Friday, December 10, 2010

What Our Generation Goes Through: An Analogy

I like to think that much of what the current leadership has been allowed to put my generation through is simply due to voters not quite understanding what they are voting on. Just in case that is true, I thought of an analogy to illustrate my frustration.

You’re sitting in a restaurant with a group of politicians who of course are planning to order the most expensive things off the menu. With how much more they make than you do, you figure they can probably afford it.
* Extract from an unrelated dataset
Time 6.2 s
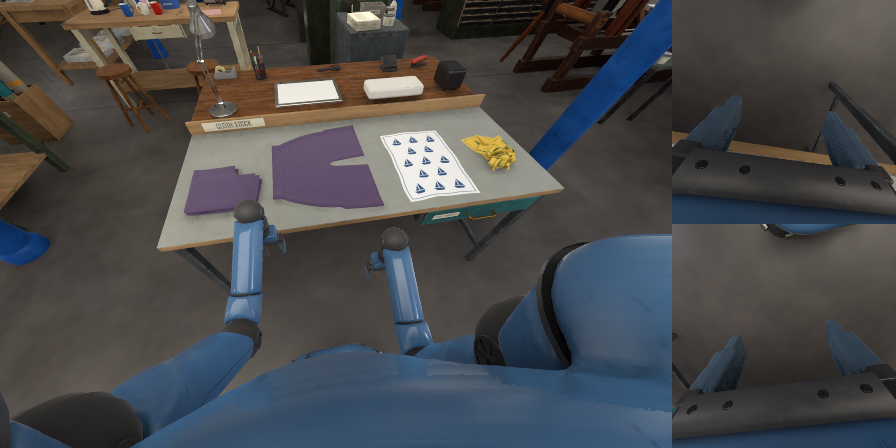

“I’ll take a stimulus to help my friend here,” the one just to your left announces to the waiter. To you he adds, “Most of it won’t actually stimulate much of anything aside from the pockets of those paying me on the side. But I may or may not let you have a few bites too.”

“Oh,” you answer. “Well, uh, thanks I guess.”

“And I’ll take some socialized medicine,” the one on your far left says. “It may cause an industry collapse, a loss of quality, and, to be honest, it’ll require you to buy premiums later, but for a short while if you ignore how much we’ll be taxing you to start, maintain and later fix it, it’ll appear that you’re paying less.”

“Are you sure?” you ask, thinking that this sounds like a pretty terrible option.

The politician on your far left waves a hand, “Of course I’m sure. And you should be sure too. Thanks to your generosity, everyone will get delayed, low-quality, bureaucrat-regulated care, provided that they are willing to sit patiently on the waiting list. That’ll be a huge improvement from having the option of some of the highest-quality care on earth and emergency care for anyone who needs it no matter their socioeconomic or insurance statuses. There are some people who can’t afford insurance right now or aren’t prioritizing it, so it’s best we charge those who have more so that these people can receive it anyways.”

“Wait,” you stumble over that train of thought. “ I don’t really think that sounds like a good idea. There are plenty of better options that will help more people obtain insurance at more competitive rates without costing the American taxpayer so much and…”

The politician cuts you off. “I wouldn’t let those options get printed on the menu.” He snapped it shut and handed it to the waiter who had finished jotting down his order by now. “So, since this is now the only option people can choose if they want an improvement at all, that’s what I’ll have.”

You frown, but now that the waiter’s written it down, it’s out of your hands. You decide to let your political friend buy what he wishes to buy. It’s his bloated salary. “I’ll take the job option,” you tell the waiter.

“I could look,” the waiter says. “But the stimulus and health care options being ordered tonight have depleted the restaurant's supply of ingredients, so it's likely that we're out.”

“Oh,” you scan through the menu again. “Ok well I guess I’ll take the college education. Are there any of those left?”

“Sure,” the waiter said, jotting that down. “But the price on the menu is a minimum estimate and the dish may or may not come with all of the ingredients it used to.”

“Will it have ideological diversity and tolerance? I feel like that’s an important when earning an education, you know?”

“Nope.”

“Oh.”

The waiter clears the other menus off the table, since the friends on your right don’t have the authority to order anything. “It comes with a side of student fees to buy mopeds for the football team and fund certain student groups and ethnic groups over others according to the Chef’s tastes,” the waiter adds.

You shake your head. “Can I not get the side? I don’t really think I’d end up eating any of that anyways.”

“Sorry, it comes with the college education option.”

“Oh,” you sigh. “Fine.”

The waiter tallies it up. “Here’s your estimated bill for now.”

“Wait, what?” you ask, surprised. “I haven’t even gotten my order yet. And these guys are paying for their own right?” you glance to your left for confirmation.

The politicians shrug. “You’re the one with the wallet. We just serve your needs.”

“Serve my…” Then it dawns on you. “What?? Well I can’t afford all of this! I don’t even want it. And since I haven’t seen any results yet anyways, I should have to pay.”

“Sorry,” the waiter hands you your bill. “Results or not, you agreed to pay when your parents and friends invited these guys to dinner with you. Cash or check?”